Well, maybe he did and maybe he didn’t. The immortalized incident occurred during the 1932 World Series when the Babe assuredly hit the Wrigley Field homer (in fact he hit a pair that day during the third game of the Series), but whether he pointed is a different matter. “I was there,” the New York Herald Tribune's columnist Red Smith said in Toronto years later, smoking a Camel and drinking a scotch one night during Queen’s Plate week, “and if he pointed, I missed it. So did everybody else for two or three days, and then a guy wrote it and another guy picked it up and pretty soon a lot of guys were writing it.”
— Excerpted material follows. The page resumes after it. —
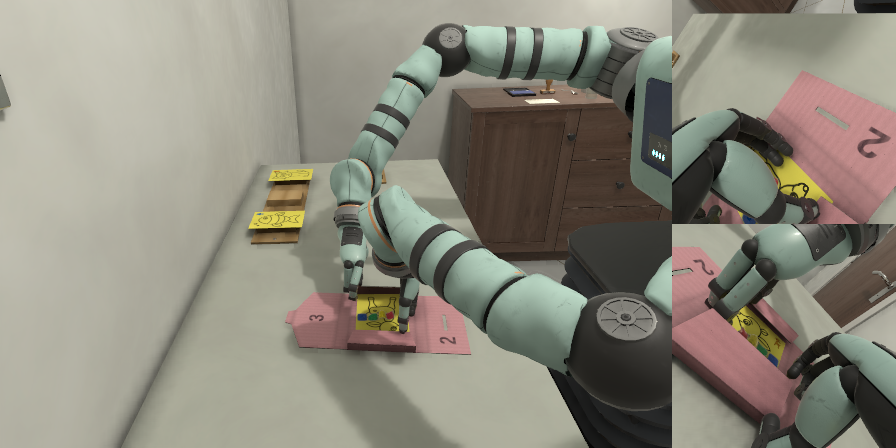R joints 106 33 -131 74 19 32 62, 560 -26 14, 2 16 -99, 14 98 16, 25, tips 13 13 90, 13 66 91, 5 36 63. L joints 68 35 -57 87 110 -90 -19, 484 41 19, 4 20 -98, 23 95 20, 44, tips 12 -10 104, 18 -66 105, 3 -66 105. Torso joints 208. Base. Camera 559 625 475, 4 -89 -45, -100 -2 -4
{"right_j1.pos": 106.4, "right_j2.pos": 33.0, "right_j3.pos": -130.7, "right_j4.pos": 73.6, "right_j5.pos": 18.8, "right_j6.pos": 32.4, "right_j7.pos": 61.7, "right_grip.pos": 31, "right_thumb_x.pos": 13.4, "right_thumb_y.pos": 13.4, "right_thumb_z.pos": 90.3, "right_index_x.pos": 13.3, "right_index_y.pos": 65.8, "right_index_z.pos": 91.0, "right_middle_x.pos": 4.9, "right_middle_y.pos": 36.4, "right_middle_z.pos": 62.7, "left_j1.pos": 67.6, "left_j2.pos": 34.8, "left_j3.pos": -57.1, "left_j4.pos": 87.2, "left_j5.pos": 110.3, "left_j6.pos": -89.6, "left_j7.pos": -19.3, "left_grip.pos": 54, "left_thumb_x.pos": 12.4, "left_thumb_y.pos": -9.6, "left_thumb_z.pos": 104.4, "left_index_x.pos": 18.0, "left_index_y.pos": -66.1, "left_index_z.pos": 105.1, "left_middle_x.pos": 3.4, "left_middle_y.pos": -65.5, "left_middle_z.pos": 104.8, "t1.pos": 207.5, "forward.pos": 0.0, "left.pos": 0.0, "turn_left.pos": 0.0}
These days, a life-size likeness of the uniformed Babe carved from basswood and even reflecting a five-o’clock shadow on his chubby kisser is a centrepiece in the baseball museum, along with Ty Cobb’s spikes, Christy Mathewson’s shirt, a Hank Aaron collection and 6,000 other fragments of the game’s history.
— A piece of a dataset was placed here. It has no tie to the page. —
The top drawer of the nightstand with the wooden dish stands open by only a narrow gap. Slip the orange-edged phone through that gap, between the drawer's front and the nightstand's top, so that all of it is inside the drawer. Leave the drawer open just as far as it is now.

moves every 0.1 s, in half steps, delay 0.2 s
Lore is the principal ingredient in the appeal of Saratoga Springs, too, although the town doesn’t make nearly the fuss over its racing eminence that Cooperstown does over baseball. You can stroll several blocks down Broadway, which is Saratoga’s main street, all the way to Union Avenue, where the track lies with its wide spread of trees and grass and space, without once being accosted by a store window reminding you that Secretariat raced here or Man o’ War either. Each summer, the best horses on the continent run here six afternoons a week during August, a month when racing occupies neither Belmont nor Aqueduct, the two big New York tracks, and the thoroughbred population moves north.
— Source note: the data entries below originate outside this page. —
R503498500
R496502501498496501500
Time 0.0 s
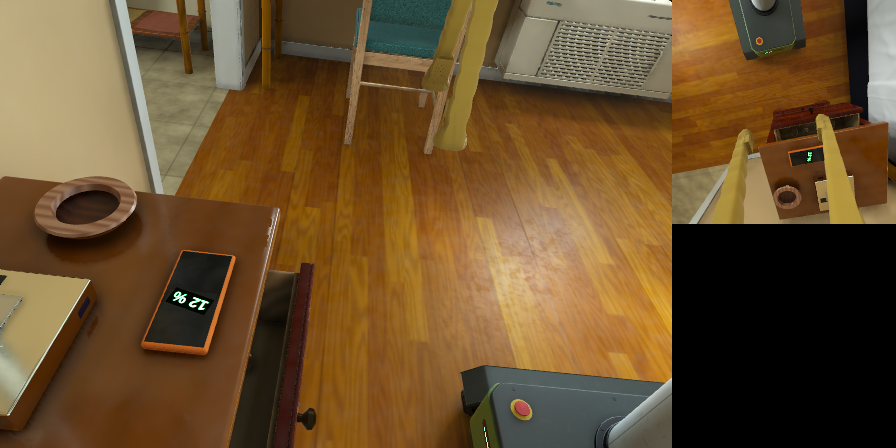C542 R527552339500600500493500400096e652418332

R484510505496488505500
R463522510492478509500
The migration has been going on for just under 130 years. In 1863, tourists found this new attraction to add to Saratoga’s medicinal mineral springs, which had been famous since colonial days, springs heavily charged with carbonic-acid gas and health-giving minerals. There were gambling casinos then, too, and for half a century it was a leisurely and elegant place to be. Lillian Russell, the belle of the Broadway stage (the other Broadway), sat in a box at the track, and Victor Herbert conducted the orchestra in the fashionable Grand Union Hotel. The story goes that the composer, strolling between numbers under a soft, starlit sky, “caught the sibilance of a woman’s whisper,” as Joe H. Palmer wrote in This Was Racing. With her whisper as a beginning, Herbert penned the classic Kiss Me Again.

Nowadays, there is still an easy feel to Saratoga. The Grand Union, with its broad veranda where horseplayers often passed an evening buried deep in the next day’s Daily Racing Form, is gone now and a vacant supermarket occupies its old site. There are no gambling devices, either, unless you count the four-legged ones, but there is still a kind of enchanted, genteel air in stately old Saratoga Springs. Of course, this is especially so if you happen to take your imagination with you.